Praxisfremdes Bürokratiemonster muss zurück an den Start

Zwei Vorhaben mit Auswirkungen auf die Medikamenten-Versorgungssicherheit stehen heute auf der Tagesordnung des EU-Rates für Beschäftigung, Sozialpolitik, Gesundheit und Verbraucherschutz (EPSCO): Der „Critical Medicines Act“ enthält durchaus positive Ansätze, etwa das Bestbieterprinzip, das eine Bevorzugung europäischer Produkte ermöglicht, sowie die geplante Verkürzung von Genehmigungsverfahren für neue Betriebsansiedlungen. Zu befürchten ist aber, dass die geplanten gemeinsamen Ausschreibungen zu noch mehr Preisdruck und in weiterer Folge weniger Anbietern führen würden. Ebenso wurde die Chance auf EU-weit abgestimmte Regelungen zur Bevorratung verpasst.
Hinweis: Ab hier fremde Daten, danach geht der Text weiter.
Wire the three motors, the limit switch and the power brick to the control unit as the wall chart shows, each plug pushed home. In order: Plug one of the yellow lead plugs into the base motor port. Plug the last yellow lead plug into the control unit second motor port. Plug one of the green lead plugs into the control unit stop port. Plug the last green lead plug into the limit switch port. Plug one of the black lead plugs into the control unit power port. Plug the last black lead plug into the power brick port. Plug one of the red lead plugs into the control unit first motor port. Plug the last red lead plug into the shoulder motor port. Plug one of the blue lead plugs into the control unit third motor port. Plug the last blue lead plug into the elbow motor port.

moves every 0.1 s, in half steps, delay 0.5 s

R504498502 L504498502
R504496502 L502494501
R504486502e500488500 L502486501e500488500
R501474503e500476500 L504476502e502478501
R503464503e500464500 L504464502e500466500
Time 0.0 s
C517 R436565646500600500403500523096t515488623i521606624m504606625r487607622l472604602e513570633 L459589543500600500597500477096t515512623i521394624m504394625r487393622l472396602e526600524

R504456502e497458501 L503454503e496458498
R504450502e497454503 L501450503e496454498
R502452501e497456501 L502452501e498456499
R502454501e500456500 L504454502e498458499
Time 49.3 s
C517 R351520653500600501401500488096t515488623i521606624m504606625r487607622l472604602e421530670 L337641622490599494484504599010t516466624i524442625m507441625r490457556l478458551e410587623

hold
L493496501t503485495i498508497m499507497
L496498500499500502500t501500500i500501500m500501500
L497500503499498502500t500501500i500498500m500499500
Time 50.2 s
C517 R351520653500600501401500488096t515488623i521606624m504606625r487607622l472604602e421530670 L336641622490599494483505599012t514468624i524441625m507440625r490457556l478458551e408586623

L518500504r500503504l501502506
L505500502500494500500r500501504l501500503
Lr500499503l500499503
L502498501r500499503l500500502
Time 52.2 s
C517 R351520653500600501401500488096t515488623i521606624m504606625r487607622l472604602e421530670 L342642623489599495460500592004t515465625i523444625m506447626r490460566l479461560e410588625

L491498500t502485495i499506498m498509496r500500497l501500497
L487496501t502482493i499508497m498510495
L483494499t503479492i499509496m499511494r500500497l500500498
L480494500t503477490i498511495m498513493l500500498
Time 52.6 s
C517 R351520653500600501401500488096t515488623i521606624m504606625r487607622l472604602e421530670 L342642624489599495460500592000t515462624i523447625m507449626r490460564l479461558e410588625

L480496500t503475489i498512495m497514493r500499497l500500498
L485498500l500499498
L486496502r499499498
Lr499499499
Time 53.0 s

Gleichzeitig sorgt die Novellierung der Kommunalen Abwasser-Richtlinie KARL weiterhin für Alarmstimmung in der pharmazeutischen Industrie. Besonders die erweiterte Herstellerverantwortung, die Pharma- und Kosmetikunternehmen künftig zur Finanzierung einer vierten Reinigungsstufe verpflichten soll, wird die ohnehin schon angespannte Versorgungssicherheit weiter reduzieren. Deshalb wird beim heutigen EPSCO-Rat von einigen Mitgliedstaaten – darunter auch Österreich – eine vertiefte Analyse der Preis- und Versorgungseffekte einfordert.

„Eine Richtlinie dieser Tragweite darf nicht ohne fundierte Folgenabschätzung umgesetzt werden, die auf die Versorgungssicherheit Rücksicht nimmt. Wir sehen es als positives Signal, dass die österreichische Regierung im Sinne der heimischen Patienten nun dafür auf Brüsseler Ebene eintritt“, erklärt Sylvia Hofinger, Geschäftsführerin des Fachverbands der Chemischen Industrie Österreichs (FCIO).

Ziel richtig, Umsetzung nicht praxistauglich

Mit einer vierten Reinigungsstufe soll die Belastung durch Mikroschadstoffe reduziert werden – ein grundsätzlich sinnvolles Ziel. Die nun vorliegende Richtlinie ist dafür jedoch kein taugliches Instrument, weil zentrale rechtliche Grundsätze wie das Verursacher- und Verhältnismäßigkeitsprinzip missachtet werden. Die Europäische Kommission stellt Pharma- und Kosmetikunternehmen als Hauptverursacher dar, obwohl wissenschaftliche Studien zeigen, dass ihr Beitrag nur rund 14 Prozent ausmacht. Auch die eigenen Daten der Kommission weisen den größten Teil der toxischen Belastung – etwa 70 Prozent – dem Stoff Nonylphenol zu, der in der EU seit über 20 Jahren verboten ist und vor allem aus importierter Billigmode aus Fernost stammt. „Zugespitzt ausgedrückt: Die Pharma- und Kosmetikfirmen sollen künftig dafür zahlen, dass Schadstoffe, die aus der sogenannten Wegwerfmode ins Abwasser kommen, wieder herausgefiltert werden“, erklärt Hofinger.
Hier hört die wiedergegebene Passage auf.